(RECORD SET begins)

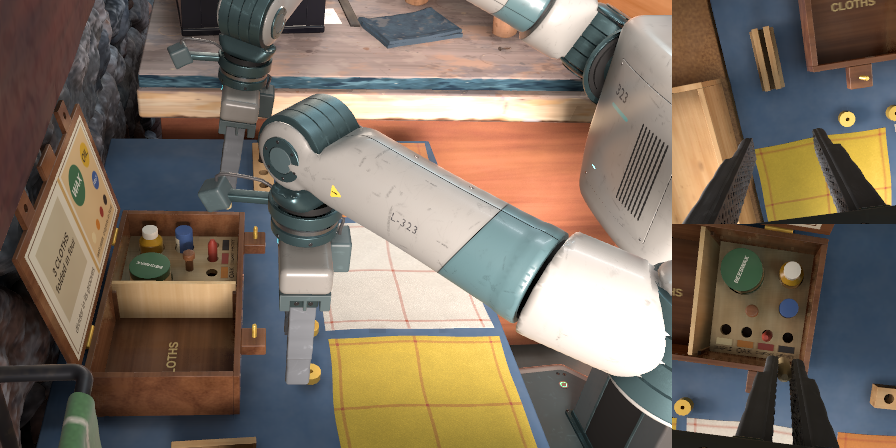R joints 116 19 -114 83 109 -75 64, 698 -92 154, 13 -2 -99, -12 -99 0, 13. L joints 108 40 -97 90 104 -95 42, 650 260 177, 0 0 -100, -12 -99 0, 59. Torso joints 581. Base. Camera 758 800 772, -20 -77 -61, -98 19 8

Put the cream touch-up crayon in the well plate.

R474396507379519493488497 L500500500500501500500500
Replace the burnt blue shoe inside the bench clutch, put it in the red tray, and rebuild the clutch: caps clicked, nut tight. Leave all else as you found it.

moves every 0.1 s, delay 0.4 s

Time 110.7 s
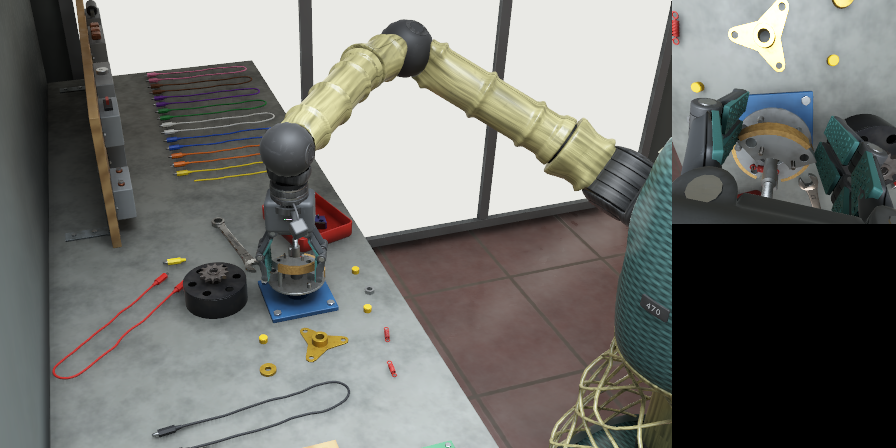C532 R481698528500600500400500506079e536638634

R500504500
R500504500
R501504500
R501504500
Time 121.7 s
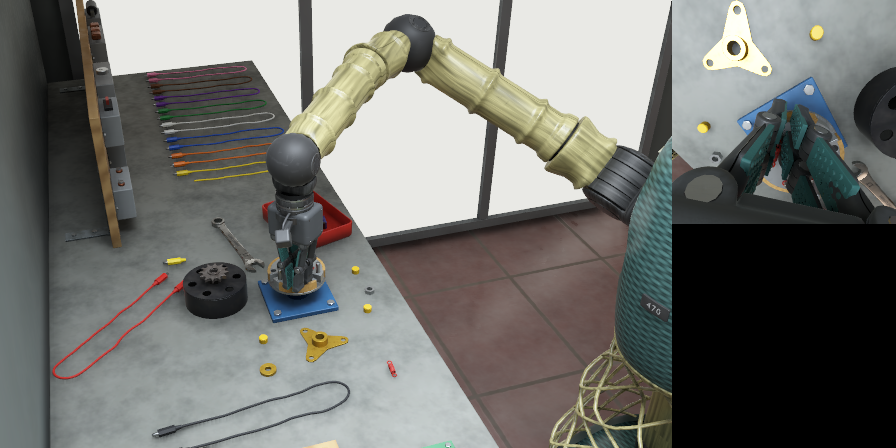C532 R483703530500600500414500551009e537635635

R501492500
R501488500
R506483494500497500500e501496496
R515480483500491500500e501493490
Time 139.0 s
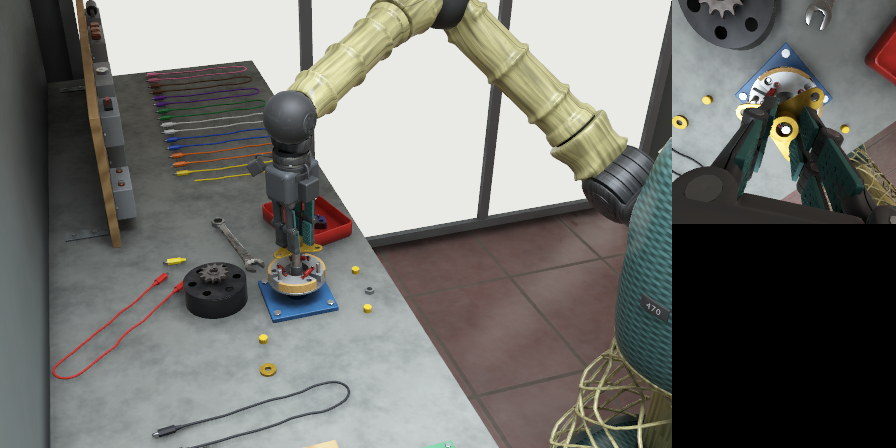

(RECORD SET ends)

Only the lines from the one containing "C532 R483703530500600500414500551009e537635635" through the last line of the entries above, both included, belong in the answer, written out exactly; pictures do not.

C532 R483703530500600500414500551009e537635635

R501492500
R501488500
R506483494500497500500e501496496
R515480483500491500500e501493490
Time 139.0 s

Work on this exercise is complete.